Frauengrab von Dienstedt

Koordinaten: 50° 48′ 17″ N, 11° 10′ 9″ O

Frauengrab von Dienstedt
p1
f1
Lage Sachsen-Anhalt, Deutschland
Fundort Dienstedt
Frauengrab von Dienstedt (Thüringen)
Wann späte Römische Kaiserzeit,
3. Jahrhundert n. Chr.
Wo Dienstedt, Stadtilm/Thüringen
ausgestellt Archäologische Sammlungen der Friedrich-Schiller-Universität Jena,
Sammlung Ur- und Frühgeschichte

Das germanische Frauengrab von Dienstedt vom 3. Jahrhundert aus der spätrömischen Kaiserzeit wurde vom ehrenamtlichen Bodendenkmalpfleger Friedrich Gebser im Jahr 1837 nordöstlich bei Dienstedt in Stadtilm in Thüringen entdeckt und vom Museum für Ur- und Frühgeschichte Thüringens untersucht. Die Ausgrabung erfolgte in den Jahren von 1970 bis 1973 zusammen mit einer ebenfalls entdeckten Siedlung. Das Frauengrab, eine Körperbestattung mit reichen Grabbeigaben versehen, ist den Elitegräbern der Haßleben-Leuna-Gruppe zugeordnet und es wird angenommen, dass es Teil eines Gräberfeldes war.[1]

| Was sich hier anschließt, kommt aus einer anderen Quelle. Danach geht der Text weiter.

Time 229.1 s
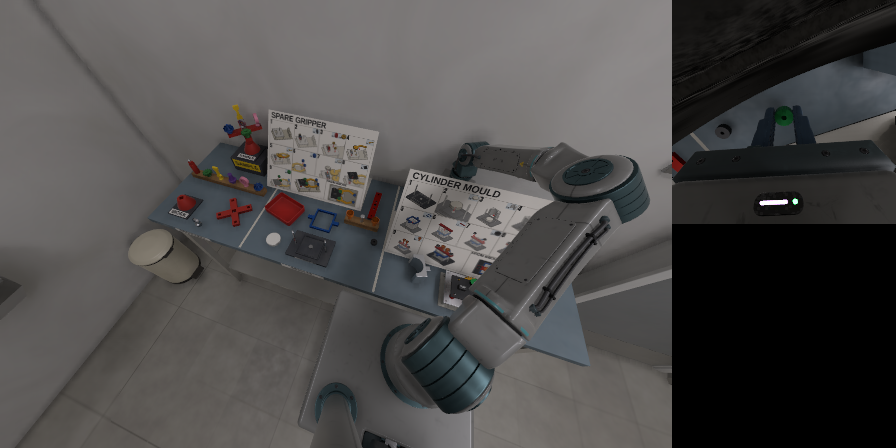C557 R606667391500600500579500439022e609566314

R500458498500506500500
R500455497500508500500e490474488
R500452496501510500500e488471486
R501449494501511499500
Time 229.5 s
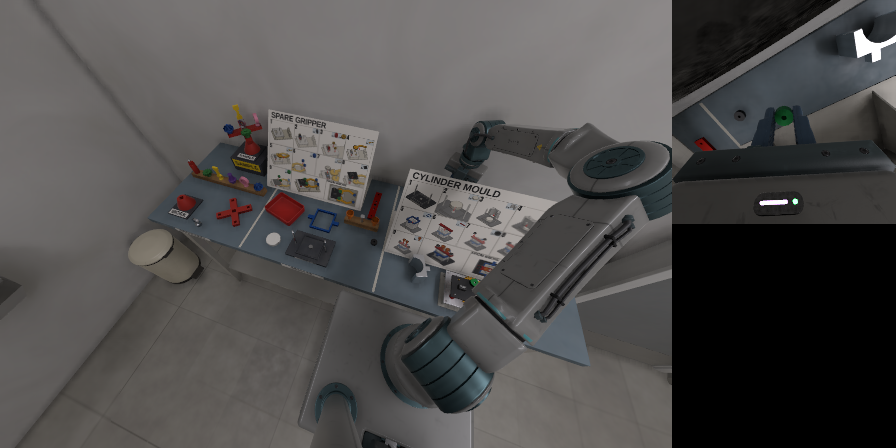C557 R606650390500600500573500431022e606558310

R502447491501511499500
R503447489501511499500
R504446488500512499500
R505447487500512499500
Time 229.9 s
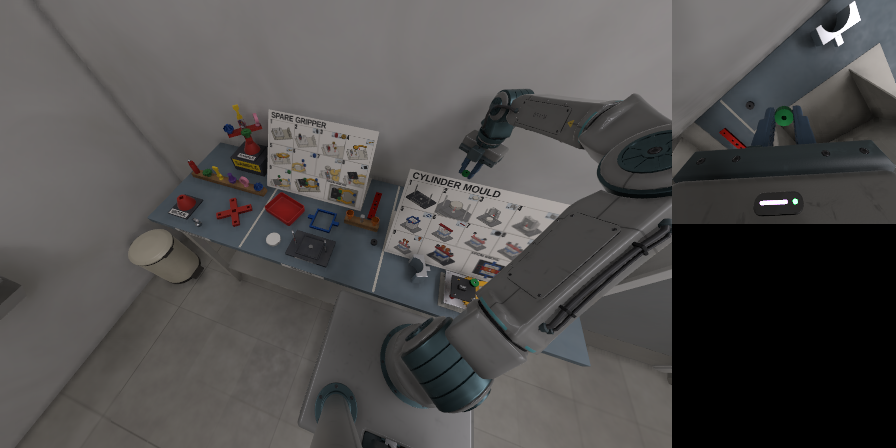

Silberne Armringe, ein Bernsteincollier, eine Silberfibel und römische Importgefäße aus Bronze heben ebenso wie der massive Silberhalsring mit birnenförmiger Öse und zwei große runde Dosenfibeln die Bestattung als außergewöhnlich hervor. Die Dosenfibeln werden als einzigartige Arbeit eines germanischen Meisters aufgefasst, dessen Werkstatt wahrscheinlich in der zeitgleichen Siedlung im Raum Dienstedt stand.

Das Frauengrab sowie die analog entdeckte elbgermanische Siedlung von Dienstedt werden von der historischen Forschung traditionell den Hermunduren zugeschrieben.[2]

Fundbeschreibung

Das reiche Frauengrab wurde zusammen mit großen Teilen der Siedlung ausgegraben.[3] Das Grab wird in die Jahrzehnte um 300 datiert.[4] Es wird nach dem Wert der Grabbeigaben der zweitreichsten Gruppe der germanischen Elitegräber der Haßleben-Leuna-Gruppe zugeordnet,[5] da kein Goldfund dabei ist. Die während der Ausgrabungen gefundene hochwertige Drehscheibenkeramik, die wie römische Importware wirkt, unterstreicht den besonderen Status des Frauengrabes und der Siedlung. Werkstätten für Drehscheibenware wurden bisher nur an wenigen Fundplätzen – so bei Haßleben und Leuna – nachgewiesen. Die Keramik dieser Werkstätten kommt meist als Grabbeigaben bei Gräberfeldern mit Körperbestattungen der Haßleben-Leuna-Gruppe, das heißt in Elitegräbern der Gruppe 1a[6] vor. Von den Grabbeigaben der Körperbestattung der reichen Germanin bei Dienstedt sind römische Importgefäße und etlicher Silberschmuck erhalten.[2]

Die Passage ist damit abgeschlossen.